Russian forces are trying to press forward and capture the key strategic city of Pokrovsk in eastern Ukraine, Kyiv‘s military said.
Vladimir Putin’s troops are aiming to conclude a months-long campaign to seize the strategic railway hub and capture the whole of the Donetsk region while his negotiators stall peace talks.
The Ukrainian General Staff said its forces still held the northern part of Pokrovsk, a city with a pre-war population of 60,000, and were also defending the smaller city of Myrnohrad nearby.
But Ukrainian open-source researchers DeepState said Russian infantry were moving into the northern part of Pokrovsk and attempting to push further toward the nearby village of Hryshyne.
The group, whose map showed nearly all of Pokrovsk and much of Myrnohrad to be under Russian control, described the current fighting as “the last battles” for the two cities.
The battlefield update comes as the Russian aerial onslaught of missiles and drones continued over Ukraine, killing a mother and child among six people over the past day.

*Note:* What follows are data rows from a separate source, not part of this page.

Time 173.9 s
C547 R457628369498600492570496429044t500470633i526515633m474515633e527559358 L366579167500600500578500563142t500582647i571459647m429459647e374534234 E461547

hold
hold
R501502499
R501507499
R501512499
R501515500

The 10-year-old boy and his mother, 41, were killed in the town of Bohodukhiv in the eastern Kharkiv region, after Moscow launched a wave of attacks targeting the country’s east and south.
Russia’s Lavrov accuses Trump of backtracking on Alaska agreement
Russia has accused the Donald Trump administration of not implementing the agreements between Vladimir Putin and the US president in Alaska.
Sergei Lavrov, the Russian foreign minister, said the US had backtracked on what he called the “Anchorage agreements” between Trump and Putin during their meeting in August last year.
He suggested the US had told Russia it could get Ukraine to give up the whole of the Donbas region in order to end the fighting – something Kyiv had previously ruled out.
“They tell us that the Ukrainian issue needs to be resolved. In Anchorage, we accepted the proposal of the US,” Lavrov told Russian TB Brics yesterday.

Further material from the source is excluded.